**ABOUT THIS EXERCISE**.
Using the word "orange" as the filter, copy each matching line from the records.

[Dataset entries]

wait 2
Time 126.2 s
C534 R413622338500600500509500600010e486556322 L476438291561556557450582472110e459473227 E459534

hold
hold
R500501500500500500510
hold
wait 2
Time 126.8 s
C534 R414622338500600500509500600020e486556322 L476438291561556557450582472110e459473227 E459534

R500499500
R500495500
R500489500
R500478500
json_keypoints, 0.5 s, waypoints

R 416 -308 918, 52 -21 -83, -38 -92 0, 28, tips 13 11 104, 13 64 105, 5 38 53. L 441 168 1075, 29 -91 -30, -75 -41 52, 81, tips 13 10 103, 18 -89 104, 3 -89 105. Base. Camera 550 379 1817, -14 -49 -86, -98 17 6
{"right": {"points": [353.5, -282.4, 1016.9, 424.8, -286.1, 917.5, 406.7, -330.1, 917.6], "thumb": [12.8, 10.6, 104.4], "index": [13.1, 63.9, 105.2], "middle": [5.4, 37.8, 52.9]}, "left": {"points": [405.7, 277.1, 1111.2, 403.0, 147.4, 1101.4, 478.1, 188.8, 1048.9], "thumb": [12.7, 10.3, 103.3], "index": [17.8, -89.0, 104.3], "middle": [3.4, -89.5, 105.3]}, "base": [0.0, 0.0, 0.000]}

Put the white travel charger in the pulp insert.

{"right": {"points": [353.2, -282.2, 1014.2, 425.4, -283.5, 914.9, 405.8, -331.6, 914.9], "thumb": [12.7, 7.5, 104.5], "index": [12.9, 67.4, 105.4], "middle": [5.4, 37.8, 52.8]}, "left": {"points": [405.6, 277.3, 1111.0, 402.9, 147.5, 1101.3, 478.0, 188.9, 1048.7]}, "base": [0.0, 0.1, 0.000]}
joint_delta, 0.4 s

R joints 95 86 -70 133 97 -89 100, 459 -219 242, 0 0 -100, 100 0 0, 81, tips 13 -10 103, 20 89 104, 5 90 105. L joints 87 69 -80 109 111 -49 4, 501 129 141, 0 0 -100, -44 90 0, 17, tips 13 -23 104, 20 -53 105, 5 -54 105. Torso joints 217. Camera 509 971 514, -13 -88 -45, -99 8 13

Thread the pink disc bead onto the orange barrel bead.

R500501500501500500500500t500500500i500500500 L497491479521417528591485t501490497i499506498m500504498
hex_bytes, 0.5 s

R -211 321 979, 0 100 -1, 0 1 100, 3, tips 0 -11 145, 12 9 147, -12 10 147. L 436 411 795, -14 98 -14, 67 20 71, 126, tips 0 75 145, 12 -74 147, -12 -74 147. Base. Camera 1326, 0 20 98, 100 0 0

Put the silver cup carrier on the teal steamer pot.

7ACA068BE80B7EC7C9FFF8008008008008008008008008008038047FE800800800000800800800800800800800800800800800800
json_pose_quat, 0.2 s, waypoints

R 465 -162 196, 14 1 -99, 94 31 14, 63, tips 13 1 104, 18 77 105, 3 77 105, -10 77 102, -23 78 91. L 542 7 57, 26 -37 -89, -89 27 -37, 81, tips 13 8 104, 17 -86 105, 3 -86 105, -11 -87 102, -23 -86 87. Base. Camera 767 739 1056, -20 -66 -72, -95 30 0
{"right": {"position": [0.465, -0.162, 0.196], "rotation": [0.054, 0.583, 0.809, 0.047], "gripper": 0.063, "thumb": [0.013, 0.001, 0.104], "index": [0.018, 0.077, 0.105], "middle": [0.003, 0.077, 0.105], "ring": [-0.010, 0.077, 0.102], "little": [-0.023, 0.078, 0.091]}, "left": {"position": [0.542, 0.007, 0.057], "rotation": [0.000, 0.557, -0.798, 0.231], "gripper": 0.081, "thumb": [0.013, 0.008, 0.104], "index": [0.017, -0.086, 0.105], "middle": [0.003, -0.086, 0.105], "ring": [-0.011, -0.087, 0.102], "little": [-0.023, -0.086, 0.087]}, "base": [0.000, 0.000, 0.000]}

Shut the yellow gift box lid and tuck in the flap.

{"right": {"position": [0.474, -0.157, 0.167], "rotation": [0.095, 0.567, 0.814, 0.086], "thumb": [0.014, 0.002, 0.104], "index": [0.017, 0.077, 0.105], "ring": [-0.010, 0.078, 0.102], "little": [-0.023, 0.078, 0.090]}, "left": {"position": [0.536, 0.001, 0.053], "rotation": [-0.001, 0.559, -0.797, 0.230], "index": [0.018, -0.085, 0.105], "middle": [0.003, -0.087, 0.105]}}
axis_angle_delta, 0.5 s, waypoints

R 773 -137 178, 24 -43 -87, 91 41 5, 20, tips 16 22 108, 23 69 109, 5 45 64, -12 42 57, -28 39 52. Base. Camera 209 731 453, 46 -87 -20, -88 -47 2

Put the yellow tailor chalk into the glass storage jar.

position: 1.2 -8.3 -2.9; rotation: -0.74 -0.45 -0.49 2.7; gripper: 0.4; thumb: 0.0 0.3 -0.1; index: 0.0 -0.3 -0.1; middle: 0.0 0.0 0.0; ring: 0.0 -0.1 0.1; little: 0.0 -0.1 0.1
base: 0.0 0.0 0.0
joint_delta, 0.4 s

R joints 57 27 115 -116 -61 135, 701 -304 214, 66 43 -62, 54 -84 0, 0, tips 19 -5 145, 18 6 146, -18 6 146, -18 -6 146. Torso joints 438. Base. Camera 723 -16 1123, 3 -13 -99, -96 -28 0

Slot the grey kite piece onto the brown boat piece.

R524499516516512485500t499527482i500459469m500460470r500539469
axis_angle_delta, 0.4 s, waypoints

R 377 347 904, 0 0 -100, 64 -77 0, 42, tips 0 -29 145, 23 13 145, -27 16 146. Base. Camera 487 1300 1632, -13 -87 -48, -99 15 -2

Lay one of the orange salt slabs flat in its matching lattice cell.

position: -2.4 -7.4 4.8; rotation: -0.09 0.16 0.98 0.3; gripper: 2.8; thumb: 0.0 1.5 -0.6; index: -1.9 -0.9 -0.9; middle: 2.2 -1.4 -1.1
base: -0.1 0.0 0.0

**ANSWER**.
Thread the pink disc bead onto the orange barrel bead.
Lay one of the orange salt slabs flat in its matching lattice cell.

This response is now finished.